Column

De juiste bandenspanning, van levensbelang

04 feb 2021

Met een te lage of te hoge bandenspanning rijden is nadelig voor je veiligheid én je auto. Wat zijn de gevolgen van een verkeerde bandenspanning? 

Verbruik: 

Wanneer je bandenspanning 25 procent minder bedraagt dan de ideale waarde, verhoogt de rolweerstand met 10 procent. Je verbruik zal hierdoor toenemen met zo’n 7 procent. Voor wie 15.000 kilometer per jaar rijdt met een auto die zo’n 6 liter per honderd kilometer verbruikt, komt dit neer op bijna 100 euro. Bovendien neemt ook je bandenslijtage hierdoor in grote mate toe, waardoor je sneller een nieuwe set zal nodig hebben. En dat kost al snel enkele honderden euro’s …

Milieu:

Bovendien wegen verbruik én nieuwe banden ook op ons milieu: uit onderzoek is gebleken dat het Belgisch wagenpark 80 miljoen liter brandstof minder zou verbruiken als we allemaal met een correcte bandenspanning zouden rijden. Goed voor een flinke afname in de uitstoot van schadelijke stoffen. En ook het ontginnen van rubber, het fabriceren en recycleren van banden belast ons milieu. Hoe vaker we de banden vervangen, hoe meer vervuiling dus. En alle kleine beetjes helpen!

Stabiliteit:

Een te lage bandendruk zorgt ervoor dat het loopvlak van je banden niet volledig op het asfalt wordt gedrukt. Je hebt met andere woorden minder contact met de weg, waardoor er minder grip is. Er is een hogere kans op slippen en ook je remafstand wordt beduidend langer. Bij een te hoge bandendruk daarentegen komt het loopvlak van je banden ‘bol’ te staan, maar met dezelfde gevolgen. Vooral in omstandigheden waarbij de banden het zwaar te verduren krijgen (regen, sneeuw en ijs) is het dus een absolute noodzaak ervoor te zorgen dat ze optimaal kunnen presteren.

Risico op klapband: 

Een te hoge of te lage bandendruk zorgt er eveneens voor dat de temperatuur van je banden (en die van de lucht in de banden) sneller en hoger oploopt. Hierdoor stijgt de kans op een klapband.

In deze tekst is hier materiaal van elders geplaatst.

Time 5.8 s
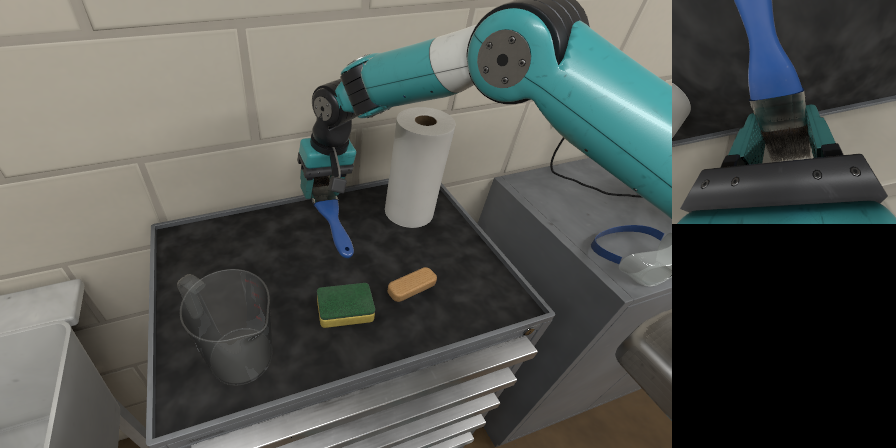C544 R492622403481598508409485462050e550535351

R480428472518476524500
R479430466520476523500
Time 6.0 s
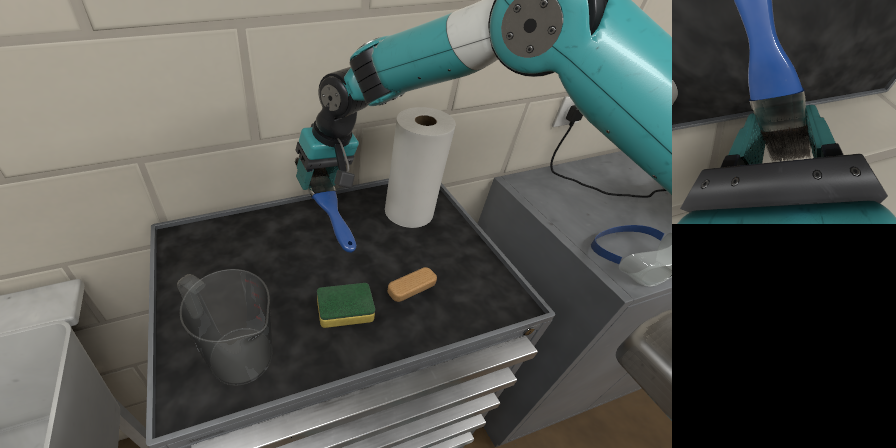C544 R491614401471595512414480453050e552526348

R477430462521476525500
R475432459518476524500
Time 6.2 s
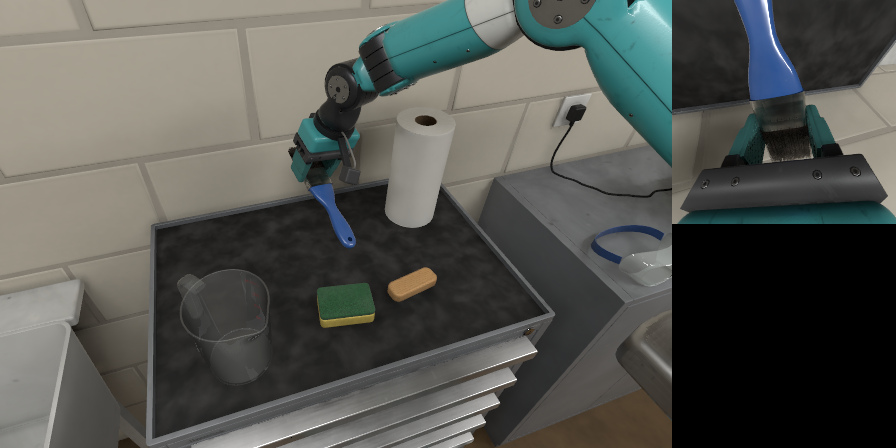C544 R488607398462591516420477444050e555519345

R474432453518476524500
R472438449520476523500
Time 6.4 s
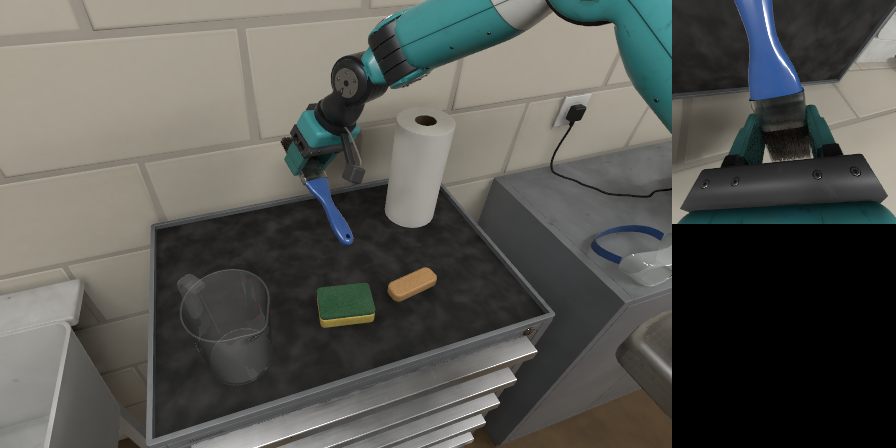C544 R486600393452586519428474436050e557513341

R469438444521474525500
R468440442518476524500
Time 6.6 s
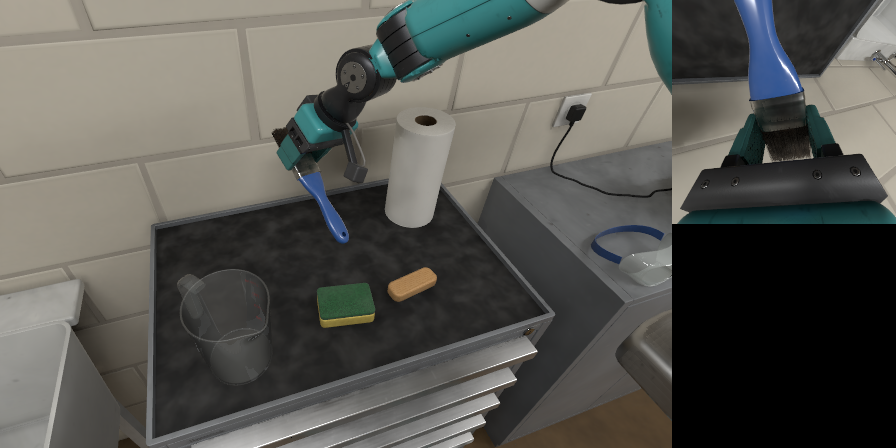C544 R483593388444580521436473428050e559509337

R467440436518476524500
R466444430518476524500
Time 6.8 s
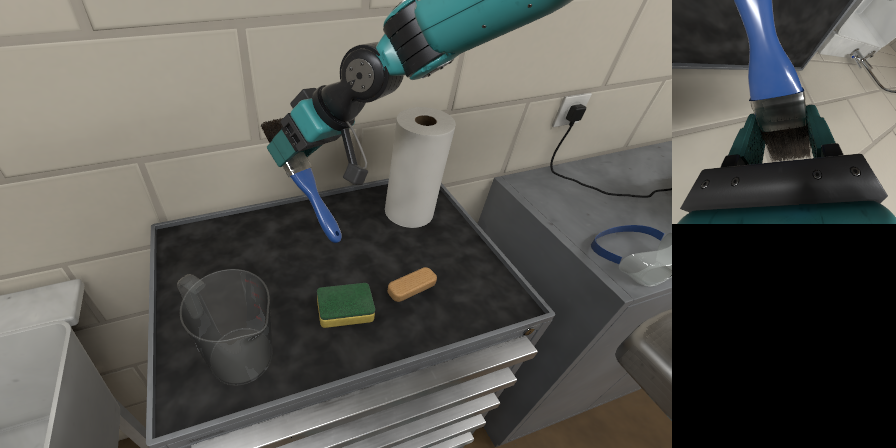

Hoe controleer je je bandenspanning?

Een autoband presteert optimaal als hij voor voldoende stabiliteit en draagkracht kan zorgen. Controleer daarom je bandenspanning minstens maandelijks! De juiste bandenspanning voor jouw auto vind je in het instructieboekje van je wagen of op een vignet in je deur of de brandstofklep. Controleer de spanning steeds als je banden koud zijn. Dat betekent dat je er minder dan drie kilometer mee hebt afgelegd bij gematigde snelheid of dat je auto al minstens twee uur heeft stilgestaan sinds je vorige rit. Kun je je niet aan deze regel houden en zijn je banden dus warm? Voeg dan 0,3 bar toe aan de aanbevolen spanning. Vergeet tot slot niet om ook de spanning van je reservewiel te controleren.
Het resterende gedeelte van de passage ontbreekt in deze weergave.